The use of Indians as middlemen is not so strange when you consider that cotton was first cultivated in India, several millenia ago:
Cotton cultivation in the Old World began from India, where cotton has been grown for more than 6,000 years, since the pre-Harappan period. … The famous Greek historian Herodotus also wrote about Indian cotton: “There are trees which grow wild there, the fruit of which is a wool exceeding in beauty and goodness that of sheep. The Indians make their clothes of this tree wool.” [Link]
This conflation between cotton and sheep continued in Europe for over 1,000 years:
During the late mediaeval period, cotton became known as an imported fibre in northern Europe, without any knowledge of what it came from other than that it was a plant; noting its similarities to wool, people in the region could only imagine that cotton must be produced by plant-borne sheep. [Link]
Even today, the German word for cotton is Baumwolle or “Tree Wool.”
Cotton played a critical role in the colonial period, when the British forcibly closed down the Indian textile industry to eliminate competition, and made India export raw cotton only and buy finished cloth from England. With the industrial revolution, textiles became one of the foundations for England’s dominance in world trade.
Cotton played a critical role in American slavery too:
Due to the enormous quantities of raw cotton required to make cheap bulk exports, British industrialists quickly abandoned expensive raw cotton produced in India in favour of mass-produced cotton from the southern United States, which was much cheaper as it was produced by unpaid slaves. By the mid 19th century, “King Cotton” had become the backbone of the southern American economy. In the United States, cultivating and harvesting cotton became the leading occupation of slaves. [Link]
However, with the Civil War, Indian cotton once again became central to British industry. As Gandhi observed:
1. You English buy Indian cotton in the field, picked by Indian labor at seven cents a day, through an optional monopoly.
2. This cotton is shipped on British bottoms, a three weeks journey across the Indian Ocean, down the Red Sea, across the Mediterranean, through Gibraltar, across the Bay of Biscay and the Atlantic Ocean to London. One hundred per cent profit on this freight is regarded as small.
3. The cotton is turned into cloth in Lancashire. You pay shilling wages instead of Indian pennies to your workers. The English worker not only has the advantage of better wages, but the steel companies of England get the profit of building the factories and machines. Wages; profits; all these are spent in England.
4. The finished product is sent back to India at European shipping rates, once again on British ships. The captains, officers, sailors of these ships, whose wages must be paid, are English. The only Indians who profit are a few lascars who do the dirty work on the boats for a few cents a day.
5 The cloth is finally sold back to the kings and landlords of India who got the money to buy this expensive cloth out of the poor peasants of India who worked at seven cents a day. [Link]
This is why Gandhi’s spinning wheel and the wearing of khadi (raw cotton clothing) became so important as a symbol of Indian nationalism.

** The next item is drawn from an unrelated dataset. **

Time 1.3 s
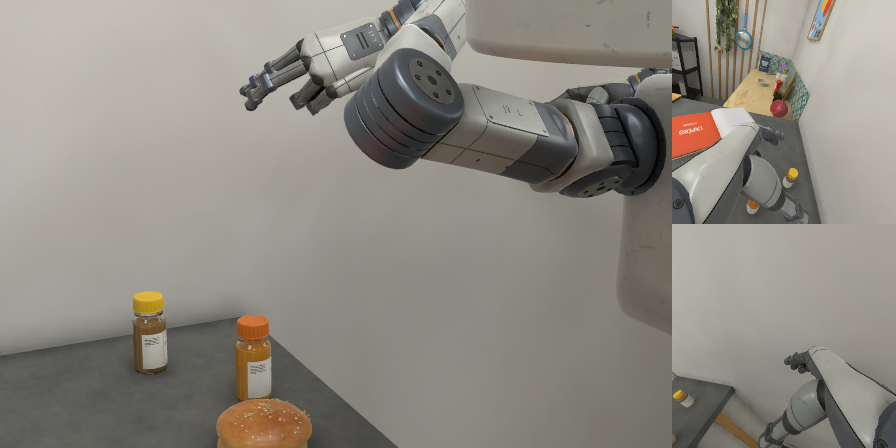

Even today, the aspirations of people around the world rest on this humble little plant. For example, here’s one estimate on how much African countries would gain if all cotton tariffs were eliminated:
Sub-Saharan Africa cotton producers would gain by $147 million per year with about two-fifths of that going to the four countries mentioned earlier and another one-fifth to other West African countries. Sub-Saharan African cotton output and net farm income would increase by 32 percent and 31 percent, respectively, while the value of the region’s cotton exports would increase by 55 percent. [Link]
Isn’t it funny how the empires founded on the tight embrace of free trade are so protectionist when it’s something that the third world does better?